3. "Chancellor’s definition of bad faith"? Yes.
He discusses "acts ... not in good faith" as part of his analysis of the last category. According to Justice Jacobs, some bad faith conduct "ranks between conduct involving subjective bad faith and gross negligence." Frankly, I think that is sort of a goofy way to describe the domain of Chancellor Chandler's definition of "bad faith," but the important point for this discussion is that the conduct of this type is still "bad faith" conduct, not some other category of conduct called "not in good faith."
He uses Section 102(b)(7) to bolster his assertion that certain "bad faith" conduct is distinct from subjective bad faith. Because the statute refers to "intentional misconduct" and a "knowing violation of law" (both of which are subjective bad faith, according to Justice Jacobs), he says that "acts ... not in good faith" refers to something other than subjective good faith. Talk about ipse dixit! Anyway, I am not challenging that claim, just describing it.

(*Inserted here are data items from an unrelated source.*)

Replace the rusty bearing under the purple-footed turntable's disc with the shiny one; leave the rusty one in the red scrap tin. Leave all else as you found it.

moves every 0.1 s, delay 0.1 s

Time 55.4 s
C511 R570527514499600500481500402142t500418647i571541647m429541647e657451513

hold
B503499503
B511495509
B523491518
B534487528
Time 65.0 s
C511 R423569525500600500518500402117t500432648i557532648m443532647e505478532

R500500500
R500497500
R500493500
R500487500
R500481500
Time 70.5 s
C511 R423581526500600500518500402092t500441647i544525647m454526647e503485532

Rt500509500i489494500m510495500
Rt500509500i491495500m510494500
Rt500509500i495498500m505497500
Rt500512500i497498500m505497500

And what sort of conduct falls within "acts ... not in good faith"? Well, the conduct captured by Chancellor Chandler's definition of "bad faith."
This section of the opinion is not a model of precision, but I think Justice Jacobs was very clear about what he was trying to do. I see no indication that he was imagining anything like your theory regarding "acts ... not in good faith."
And I really can't say this in any new ways, so this will be my last word on the subject.